Paul D Taylor 1* Lucilla Poston 1

1 King's College London

* To whom correspondence should be addressed. E-mail: paul.taylor{at}kcl.ac.uk.


   Abstract
Converging lines of evidence from epidemiological studies and animal models now indicate that the origins of obesity and related metabolic disorders lie not only in the interaction between genes and traditional adult risk factors, such as unbalanced diet and physical inactivity, but also in the interplay between genes and the embryonic, fetal and early postnatal environment. Whilst studies in man initially focused on the relationship between low birth weight and risk of adult obesity and metabolic syndrome, evidence is also growing to suggest that increased birth weight and/or adiposity at birth can also lead to increased risk for childhood and adult obesity. Hence, there appears to be increased risk of obesity at both ends of the birth weight spectrum.
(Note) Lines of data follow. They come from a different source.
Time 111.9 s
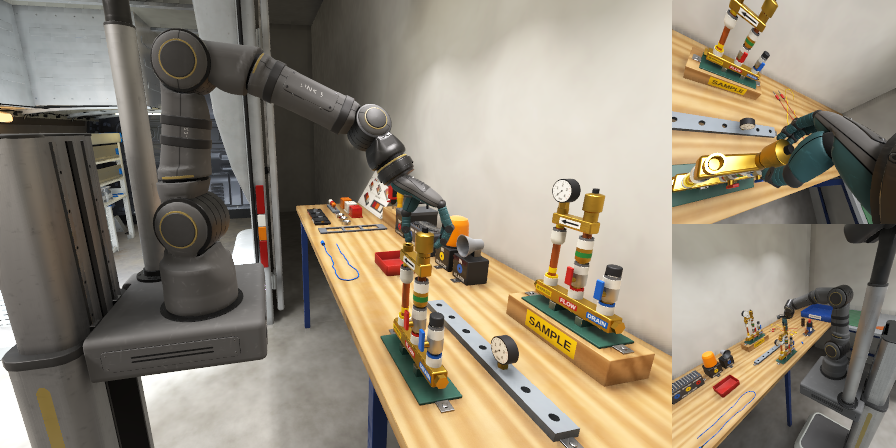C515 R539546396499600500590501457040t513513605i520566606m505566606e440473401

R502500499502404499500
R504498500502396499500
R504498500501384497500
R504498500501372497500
Animal models, including both under- and over-nutrition in pregnancy and lactation lend increasing support to the developmental origins of obesity. This review will focus upon the influence of the maternal nutritional and hormonal environment in pregnancy in permanently programming appetite and energy expenditure and the hormonal, neuronal and autocrine mechanisms that contribute to the maintenance of energy balance in the offspring. We shall discuss the potential maternal programming ‘vectors’ and the molecular mechanisms that may lead to persistent pathophysiological changes resulting in subsequent disease. The perinatal environment, which appears to programme subsequent obesity, provides a potential therapeutic target, and work in this field will readily translate into improved interventional strategies to stem the growing epidemic of obesity, a disease which once manifest has proven particularly resistant to treatment.